Column | Type | Collation | Nullable | Default | Storage | Stats target | Description
-------------------------+-------------------+-----------+----------+--------------+----------+--------------+-------------
resource_val_id | integer | | not null | | plain | |
resource_var_id | integer | | | | plain | |
value_group_id | integer | | | | plain | |
sort_id | integer | | | | plain | |
value | character varying | | | | extended | |
expression | character varying | | | | extended | |
dropdown | jsonb | | | | extended | |
bound_resource_id | integer | | | | plain | |
error_msg | character varying | | | | extended | |
dropdown_error_msg | character varying | | | | extended | |
tenant | character varying | | not null | CURRENT_USER | extended | |
step_instance_sample_id | integer | | | | plain | |
Indexes:
"resource_val_pkey" PRIMARY KEY, btree (resource_val_id)
"idx_res_val_hash" hash (value)
"ix_r_val_bound_resource_id" btree (bound_resource_id)
"ix_r_val_sis_id" btree (step_instance_sample_id)
Foreign-key constraints:
"resource_val_bound_resource_id_fkey" FOREIGN KEY (bound_resource_id) REFERENCES resource(resource_id)
"resource_val_resource_val_id_fkey" FOREIGN KEY (resource_val_id) REFERENCES resource(resource_id)
"resource_val_resource_var_id_fkey" FOREIGN KEY (resource_var_id) REFERENCES resource_var(resource_var_id)
"resource_val_step_instance_sample_id_fkey" FOREIGN KEY (step_instance_sample_id) REFERENCES step_instance_sample(association_id)
"resource_val_value_group_id_fkey" FOREIGN KEY (value_group_id) REFERENCES resource_val_group(id)
1条答案
按热度按时间6rqinv9w1#
EXPLAIN (ANALYZE, BUFFERS)
确实适用于INSERT,虽然它不像SELECT那样有用,但它仍然是您最好的起点,它至少可以单独分解外键约束的计时,尽管它不能分解索引维护时间。

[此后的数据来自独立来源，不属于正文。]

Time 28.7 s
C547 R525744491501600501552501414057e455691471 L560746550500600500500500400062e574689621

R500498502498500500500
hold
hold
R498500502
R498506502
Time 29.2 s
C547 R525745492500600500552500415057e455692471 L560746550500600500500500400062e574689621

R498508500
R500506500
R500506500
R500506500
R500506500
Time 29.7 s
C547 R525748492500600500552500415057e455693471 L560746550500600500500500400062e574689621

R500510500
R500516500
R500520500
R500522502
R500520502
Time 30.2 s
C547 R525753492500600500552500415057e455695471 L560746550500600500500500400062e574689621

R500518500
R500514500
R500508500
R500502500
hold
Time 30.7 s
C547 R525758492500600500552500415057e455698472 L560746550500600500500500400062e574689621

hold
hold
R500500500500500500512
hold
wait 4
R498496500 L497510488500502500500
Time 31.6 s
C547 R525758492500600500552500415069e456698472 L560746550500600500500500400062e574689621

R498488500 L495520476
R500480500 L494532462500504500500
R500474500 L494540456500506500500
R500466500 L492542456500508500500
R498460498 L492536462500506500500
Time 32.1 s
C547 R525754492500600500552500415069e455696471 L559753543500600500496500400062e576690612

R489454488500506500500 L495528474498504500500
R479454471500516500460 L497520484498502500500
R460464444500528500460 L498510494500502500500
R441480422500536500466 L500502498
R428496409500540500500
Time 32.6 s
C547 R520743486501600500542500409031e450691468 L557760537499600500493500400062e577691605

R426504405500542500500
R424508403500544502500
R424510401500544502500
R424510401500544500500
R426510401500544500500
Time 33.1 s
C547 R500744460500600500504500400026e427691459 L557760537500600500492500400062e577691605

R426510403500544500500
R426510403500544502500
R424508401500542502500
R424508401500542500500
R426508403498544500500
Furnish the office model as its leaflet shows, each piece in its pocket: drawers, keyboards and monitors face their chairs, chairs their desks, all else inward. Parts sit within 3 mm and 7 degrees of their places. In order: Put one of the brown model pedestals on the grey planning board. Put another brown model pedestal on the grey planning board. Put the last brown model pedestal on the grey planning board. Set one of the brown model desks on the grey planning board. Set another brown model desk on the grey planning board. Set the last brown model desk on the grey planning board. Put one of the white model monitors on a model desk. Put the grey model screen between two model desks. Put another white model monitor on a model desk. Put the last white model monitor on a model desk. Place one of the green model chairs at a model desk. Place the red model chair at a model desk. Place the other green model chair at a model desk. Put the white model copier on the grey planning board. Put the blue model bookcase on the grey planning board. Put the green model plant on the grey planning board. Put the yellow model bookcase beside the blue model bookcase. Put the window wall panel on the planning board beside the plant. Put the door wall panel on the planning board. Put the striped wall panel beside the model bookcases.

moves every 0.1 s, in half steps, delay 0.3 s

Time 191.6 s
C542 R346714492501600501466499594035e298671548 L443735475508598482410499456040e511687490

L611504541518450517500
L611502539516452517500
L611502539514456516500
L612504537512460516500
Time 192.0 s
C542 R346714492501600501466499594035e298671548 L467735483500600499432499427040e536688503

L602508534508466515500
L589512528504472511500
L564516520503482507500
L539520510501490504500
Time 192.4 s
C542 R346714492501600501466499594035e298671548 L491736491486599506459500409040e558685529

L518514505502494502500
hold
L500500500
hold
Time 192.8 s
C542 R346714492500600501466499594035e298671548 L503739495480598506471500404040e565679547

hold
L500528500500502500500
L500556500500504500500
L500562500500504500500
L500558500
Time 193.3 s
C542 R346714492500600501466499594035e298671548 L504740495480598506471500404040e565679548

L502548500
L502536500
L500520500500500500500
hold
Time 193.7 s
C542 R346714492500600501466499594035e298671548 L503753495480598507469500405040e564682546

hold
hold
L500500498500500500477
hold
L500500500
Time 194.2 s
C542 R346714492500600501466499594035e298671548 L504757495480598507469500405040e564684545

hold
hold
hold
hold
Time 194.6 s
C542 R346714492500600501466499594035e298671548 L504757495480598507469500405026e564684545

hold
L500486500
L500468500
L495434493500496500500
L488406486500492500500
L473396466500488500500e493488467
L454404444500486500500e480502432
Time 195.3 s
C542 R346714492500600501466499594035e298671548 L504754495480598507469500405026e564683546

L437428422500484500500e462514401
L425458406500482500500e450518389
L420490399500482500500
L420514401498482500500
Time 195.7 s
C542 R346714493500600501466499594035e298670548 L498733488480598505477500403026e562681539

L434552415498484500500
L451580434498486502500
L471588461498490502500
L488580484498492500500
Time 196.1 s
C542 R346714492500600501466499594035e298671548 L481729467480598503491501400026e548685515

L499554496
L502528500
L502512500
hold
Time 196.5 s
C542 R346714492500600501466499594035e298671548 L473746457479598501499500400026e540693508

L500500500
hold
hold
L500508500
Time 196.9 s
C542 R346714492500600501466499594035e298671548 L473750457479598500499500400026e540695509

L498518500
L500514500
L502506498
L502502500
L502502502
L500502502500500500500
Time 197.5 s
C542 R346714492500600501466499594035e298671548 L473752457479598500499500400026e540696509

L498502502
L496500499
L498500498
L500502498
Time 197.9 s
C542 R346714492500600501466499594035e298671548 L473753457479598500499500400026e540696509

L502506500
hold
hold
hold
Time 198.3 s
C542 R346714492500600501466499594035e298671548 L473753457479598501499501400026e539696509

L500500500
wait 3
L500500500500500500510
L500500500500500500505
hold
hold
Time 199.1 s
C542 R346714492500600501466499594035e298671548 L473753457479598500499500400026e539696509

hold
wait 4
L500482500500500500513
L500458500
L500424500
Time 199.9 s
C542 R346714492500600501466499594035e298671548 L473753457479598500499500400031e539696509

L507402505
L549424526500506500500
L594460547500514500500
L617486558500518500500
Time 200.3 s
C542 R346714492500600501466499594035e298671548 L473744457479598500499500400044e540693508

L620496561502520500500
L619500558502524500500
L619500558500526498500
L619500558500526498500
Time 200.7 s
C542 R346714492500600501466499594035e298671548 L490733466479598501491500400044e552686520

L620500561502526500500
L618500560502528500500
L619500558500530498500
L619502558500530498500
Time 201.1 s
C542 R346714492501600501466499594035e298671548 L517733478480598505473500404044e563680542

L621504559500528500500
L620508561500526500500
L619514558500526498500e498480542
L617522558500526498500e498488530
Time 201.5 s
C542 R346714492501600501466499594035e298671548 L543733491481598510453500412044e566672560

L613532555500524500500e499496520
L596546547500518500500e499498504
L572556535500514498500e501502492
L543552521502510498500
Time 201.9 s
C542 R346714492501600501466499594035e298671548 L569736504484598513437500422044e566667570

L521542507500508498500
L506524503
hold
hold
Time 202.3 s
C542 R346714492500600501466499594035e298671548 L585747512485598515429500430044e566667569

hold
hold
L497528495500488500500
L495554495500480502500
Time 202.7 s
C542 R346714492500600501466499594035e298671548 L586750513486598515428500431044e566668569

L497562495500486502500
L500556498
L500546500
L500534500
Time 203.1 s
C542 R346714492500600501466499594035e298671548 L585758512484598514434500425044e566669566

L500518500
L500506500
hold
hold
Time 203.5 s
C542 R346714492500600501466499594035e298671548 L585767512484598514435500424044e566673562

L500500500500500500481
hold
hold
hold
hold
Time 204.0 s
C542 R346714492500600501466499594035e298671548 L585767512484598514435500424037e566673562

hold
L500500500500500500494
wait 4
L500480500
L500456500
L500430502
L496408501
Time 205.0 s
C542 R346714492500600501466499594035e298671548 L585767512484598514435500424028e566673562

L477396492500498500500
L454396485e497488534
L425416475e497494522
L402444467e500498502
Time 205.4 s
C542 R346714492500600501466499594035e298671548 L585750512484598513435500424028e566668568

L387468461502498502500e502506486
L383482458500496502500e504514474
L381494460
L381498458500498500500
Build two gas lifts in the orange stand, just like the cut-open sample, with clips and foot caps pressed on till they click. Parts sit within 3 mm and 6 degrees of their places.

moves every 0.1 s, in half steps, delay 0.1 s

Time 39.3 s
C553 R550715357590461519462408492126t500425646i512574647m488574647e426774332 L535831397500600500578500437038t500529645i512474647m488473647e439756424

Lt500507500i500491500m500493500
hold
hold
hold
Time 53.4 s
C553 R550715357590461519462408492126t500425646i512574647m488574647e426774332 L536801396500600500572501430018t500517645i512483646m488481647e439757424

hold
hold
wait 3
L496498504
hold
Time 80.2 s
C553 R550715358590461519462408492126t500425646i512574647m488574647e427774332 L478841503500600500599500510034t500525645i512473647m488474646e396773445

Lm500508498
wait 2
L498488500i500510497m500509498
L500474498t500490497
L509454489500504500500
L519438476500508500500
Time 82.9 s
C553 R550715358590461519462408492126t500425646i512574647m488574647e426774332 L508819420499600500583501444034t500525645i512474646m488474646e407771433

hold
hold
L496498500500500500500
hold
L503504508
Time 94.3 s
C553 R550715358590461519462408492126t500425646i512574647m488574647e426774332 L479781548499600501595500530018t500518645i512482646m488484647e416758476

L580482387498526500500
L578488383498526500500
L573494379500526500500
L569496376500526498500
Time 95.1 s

你的“可伸缩性差”对我来说并不正确。性能下降很小,而且不一致。例如,“100张幻灯片”的大多数时间都比“1000张幻灯片”的任何时间都要差。假设演示文稿是按时间顺序排列的,也许随着时间的推移会发生其他事情,比如从云提供商那里用完“学分”,或者操作系统缓存被脏页堵塞,或者仅仅是索引增长到不能再保留在缓存中的程度(但是这种差异会比您看到的要大得多)。为了让人信服,您需要对更多的索引运行测试,并且批处理大小是随机的,而不是可预测的顺序。如果差异(批处理大小)是真实的,那么它大到足以让人担心吗?
现在插入的伸缩性很差,但这与插入的表的索引大小有关,而不是插入的批处理的大小。当不良行为开始时,就像从悬崖上掉下来一样,不仅仅是性能下降20%。
通常,研究这类问题的最佳方法(假设只研究
EXPLAIN (ANALYZE, BUFFERS)
还不够)是删除一些约束/索引,然后看看会发生什么。